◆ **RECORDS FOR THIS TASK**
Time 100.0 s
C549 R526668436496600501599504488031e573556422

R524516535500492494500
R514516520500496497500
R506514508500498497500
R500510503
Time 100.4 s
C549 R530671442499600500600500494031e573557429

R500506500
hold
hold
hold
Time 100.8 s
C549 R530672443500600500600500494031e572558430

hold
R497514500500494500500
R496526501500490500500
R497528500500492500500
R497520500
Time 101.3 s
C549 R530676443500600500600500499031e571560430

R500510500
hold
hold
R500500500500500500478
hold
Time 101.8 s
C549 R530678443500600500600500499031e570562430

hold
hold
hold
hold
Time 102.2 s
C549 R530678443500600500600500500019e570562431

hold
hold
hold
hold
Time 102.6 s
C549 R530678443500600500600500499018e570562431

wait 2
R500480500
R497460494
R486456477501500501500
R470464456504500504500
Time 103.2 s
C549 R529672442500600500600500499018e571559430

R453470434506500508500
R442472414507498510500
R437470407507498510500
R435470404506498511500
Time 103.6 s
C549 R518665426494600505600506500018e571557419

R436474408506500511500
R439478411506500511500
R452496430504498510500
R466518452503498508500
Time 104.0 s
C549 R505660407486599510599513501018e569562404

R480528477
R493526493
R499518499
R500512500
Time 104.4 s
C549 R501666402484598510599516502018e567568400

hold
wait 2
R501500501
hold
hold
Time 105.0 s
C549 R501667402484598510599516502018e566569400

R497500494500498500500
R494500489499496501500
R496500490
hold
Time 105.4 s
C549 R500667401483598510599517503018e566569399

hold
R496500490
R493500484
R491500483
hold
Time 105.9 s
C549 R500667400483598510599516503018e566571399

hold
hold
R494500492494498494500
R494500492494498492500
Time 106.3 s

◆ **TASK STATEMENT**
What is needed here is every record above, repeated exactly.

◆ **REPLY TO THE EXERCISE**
Time 100.0 s
C549 R526668436496600501599504488031e573556422

R524516535500492494500
R514516520500496497500
R506514508500498497500
R500510503
Time 100.4 s
C549 R530671442499600500600500494031e573557429

R500506500
hold
hold
hold
Time 100.8 s
C549 R530672443500600500600500494031e572558430

hold
R497514500500494500500
R496526501500490500500
R497528500500492500500
R497520500
Time 101.3 s
C549 R530676443500600500600500499031e571560430

R500510500
hold
hold
R500500500500500500478
hold
Time 101.8 s
C549 R530678443500600500600500499031e570562430

hold
hold
hold
hold
Time 102.2 s
C549 R530678443500600500600500500019e570562431

hold
hold
hold
hold
Time 102.6 s
C549 R530678443500600500600500499018e570562431

wait 2
R500480500
R497460494
R486456477501500501500
R470464456504500504500
Time 103.2 s
C549 R529672442500600500600500499018e571559430

R453470434506500508500
R442472414507498510500
R437470407507498510500
R435470404506498511500
Time 103.6 s
C549 R518665426494600505600506500018e571557419

R436474408506500511500
R439478411506500511500
R452496430504498510500
R466518452503498508500
Time 104.0 s
C549 R505660407486599510599513501018e569562404

R480528477
R493526493
R499518499
R500512500
Time 104.4 s
C549 R501666402484598510599516502018e567568400

hold
wait 2
R501500501
hold
hold
Time 105.0 s
C549 R501667402484598510599516502018e566569400

R497500494500498500500
R494500489499496501500
R496500490
hold
Time 105.4 s
C549 R500667401483598510599517503018e566569399

hold
R496500490
R493500484
R491500483
hold
Time 105.9 s
C549 R500667400483598510599516503018e566571399

hold
hold
R494500492494498494500
R494500492494498492500
Time 106.3 s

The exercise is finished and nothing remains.